想用lex&yacc写一个json的解析, 而json的string类型是包含unicode的, 词法解析工具Lex是不直接支持unicode字符匹配的, 那如果要想匹配unicode字符应该怎么办呢, 在stack overflow上看到一个很好的解答: http://stackoverflow.com/questions/9611682/flexlexer-support-for-unicode.
基本思想就是unicode字符写一个匹配模式,
ASC [\x00-\x7f]
ASCN [\x00-\t\v-\x7f]
U [\x80-\xbf]
U2 [\xc2-\xdf]
U3 [\xe0-\xef]
U4 [\xf0-\xf4]
UANY {ASC}|{U2}{U}|{U3}{U}{U}|{U4}{U}{U}{U}
UANYN {ASCN}|{U2}{U}|{U3}{U}{U}|{U4}{U}{U}{U}
UONLY {U2}{U}|{U3}{U}{U}|{U4}{U}{U}{U}
上面匹配模式的意义如下:
UANY
: 匹配unicode和ascii字符
UANYN
: 与UANY
类似, 只是不匹配换行符
UONLY
: 只匹配unicode字符, 不匹配ascii字符
DISCLAIMER: Note that the scanner’s rules use a function called
utf8_dup_from to convert the yytext to wide character strings
containing Unicode codepoints. That function is robust; it detects
problems like overlong sequences and invalid bytes and properly
handles them. I.e. this program is not relying on these lex rules to
do the validation and conversion, just to do the basic lexical
recognition. These rules will recognize an overlong form (like an
ASCII code encoded using several bytes) as valid syntax, but the
conversion function will treat them properly.
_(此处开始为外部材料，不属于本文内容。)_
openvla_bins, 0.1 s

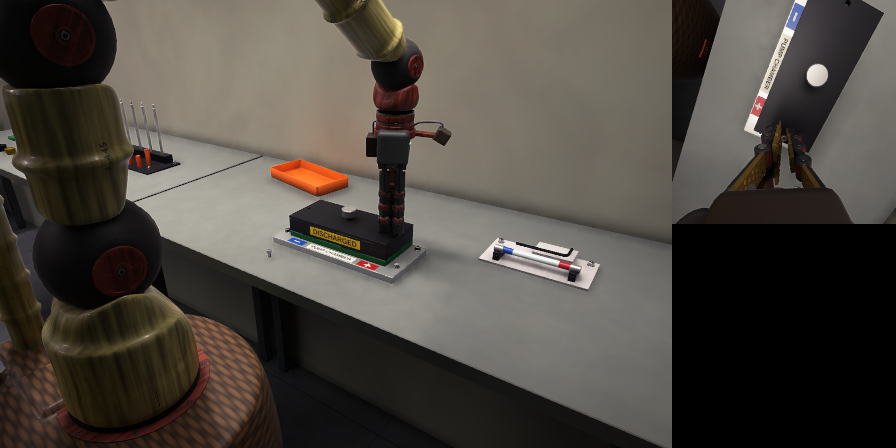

In any case, I don’t
expect UTF-8 related security issues in the program source code, since
you have to trust source code to be running it anyway (but data
handled by the program may not be trusted!) If you’re writing a
scanner for untrusted UTF-8 data, take care!